In January, the Sentencing Council revealed that Black offenders were 1.4 times more likely to be sentenced for drug offences than a white offender.

On Twitter, the organisation posted that “there are 31 British children who will see their father deported on 2nd December”.

It is still unclear how many offenders will be deported on this flight.

The planned flight has been met with national outcry across social media, which saw the hashtag ‘#stoptheplanes’ trending on Twitter in the UK on Thursday. 

Ninety high profile public figures, including author Bernadine Evaristo and actor Thandie Newton, have also signed an open letter by human rights organisation Detention Action urging airlines to drop next week’s deportation.

Prominent political figure Diane Abbott has also voiced her concerns about the deportations. “Some have lived here since they were children, many are now fathers themselves,” Abbott said.

“Due to Covid restrictions, they can’t say goodbye to loved ones in person.”

A petition by antiracism and migrants rights advocacy group BARAC UK calling for the UK government to end “mass deportations” has received over 150,000 signatures as of November 26. One of the signatories called the deportations “cruel and unacceptable. 

“The UK has a duty and responsibility to support the families of the Windrush generation,” the signatory said. 

BARAC UK co-founder and petition creator Zita Holbourne wrote in an article for gal-dem that many of the detainees “will only have a single historic offence on their records. Some are the victims of county lines networks and others sentenced under now defunct joint enterprise law”.

“It has been a traumatic year for Black people. Our energy has been truly spent”.

This concern is especially heightened due to the ongoing Covid-19 restrictions when international travel is being discouraged. Also, ONS findings this year that Black people are up to four times more likely to die from Covid-19 exacerbate the issue.

BARAC UK said in a Twitter thread on Wednesday, “On arrival at detention centre only temperature/were taken, no Covid tests, everyone is mixing, dining together, no social distancing.” 

“There are no covid sanitation/cleaning measures,” the thread continued.

Doyle was similarly concerned that the Jamaican government had accepted the flights. “None of the men we’ve spoken to have had Covid tests, no PPE in detention”.

The deportation flight to Jamaica on December 2 will be the first since February.
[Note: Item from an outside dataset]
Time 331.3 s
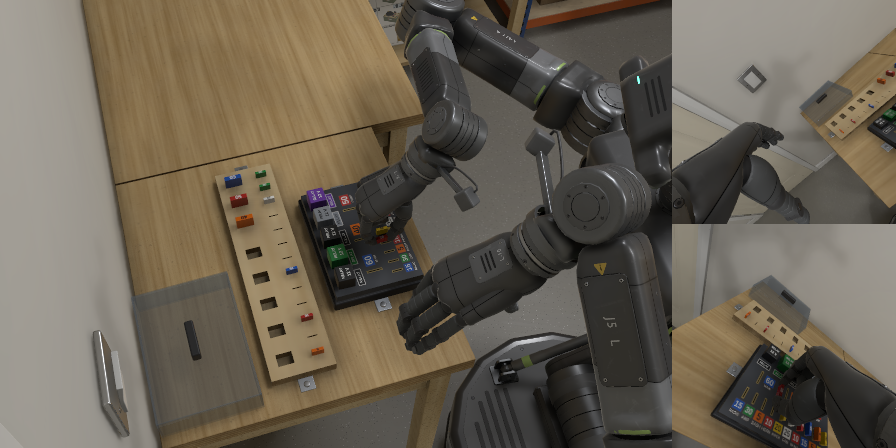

Mass deportations were paused due to the implementation of a national lockdown in spring. 

At that time, the number of people being held in immigration removal centres dropped two-thirds as people were released in a bid to prevent the spread of COVID-19. The virus has killed more than 57,000 people in the UK. 

On the UK government’s website, the Foreign, Commonwealth and Development office states that it currently “advises against all but essential travel to the whole of Jamaica based on the current assessment of COVID-19 risks”.
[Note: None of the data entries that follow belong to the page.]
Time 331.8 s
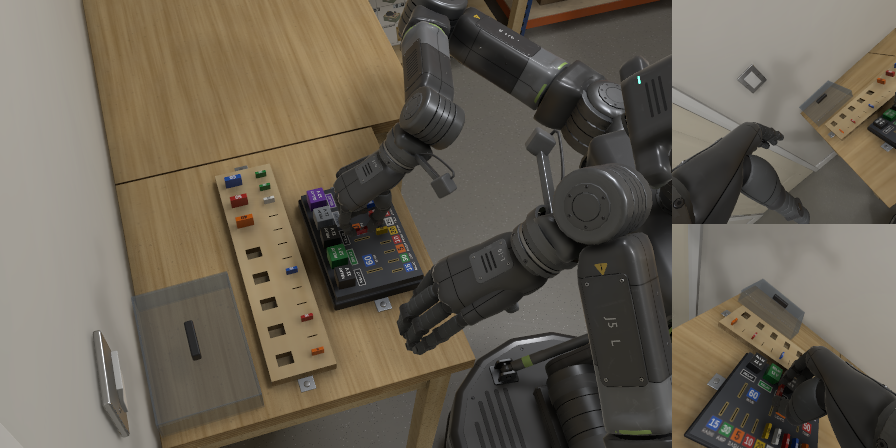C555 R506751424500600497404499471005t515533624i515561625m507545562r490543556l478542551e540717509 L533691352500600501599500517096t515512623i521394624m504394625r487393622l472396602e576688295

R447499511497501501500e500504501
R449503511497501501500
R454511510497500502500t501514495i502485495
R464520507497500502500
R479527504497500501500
The backlash to the news of the deportation on Wednesday also emerged on the same day as a damning Equality and Human Rights Commission report was published. The report found that the Home Office broke equalities law by ignoring evidence that “hostile environment” immigration policy would lead to racial discrimination. 

The report agreed with the Windrush Lesson Learned report in March of this year into the Windrush Scandal. Both reports found that the government repeatedly ignored and dismissed warnings of discrimination and failed to listen to members of Windrush generation. 
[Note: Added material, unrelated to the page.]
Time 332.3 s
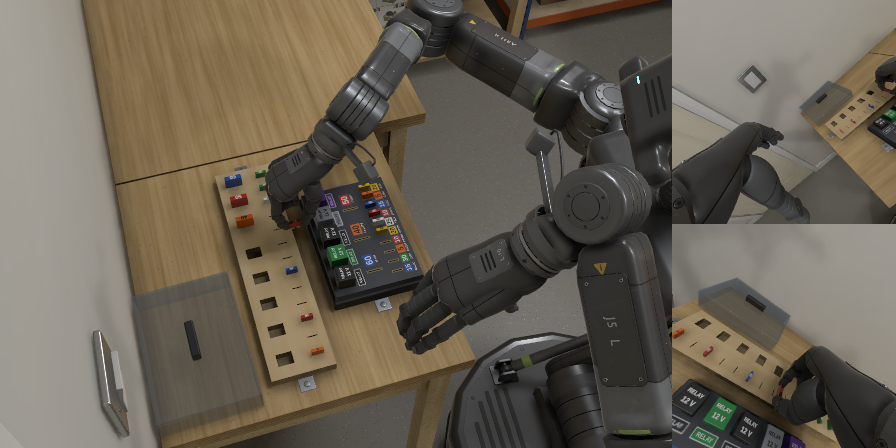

It reported a lack of “organisation-wide commitment, including by senior leadership, to the importance of equality”.

Doyle noted that the mass deportation shed light on these systemic issues which Black and Asian communities have had to endure.

She said, “The Windrush Scandal opened the whole country’s eyes to something black and Asian communities have always known — the immigration system is racist and unjust.”

Under UK law, non-British citizens who are convicted of a criminal offence and sentenced to 12 months or more in prison in the UK are eligible for deportation.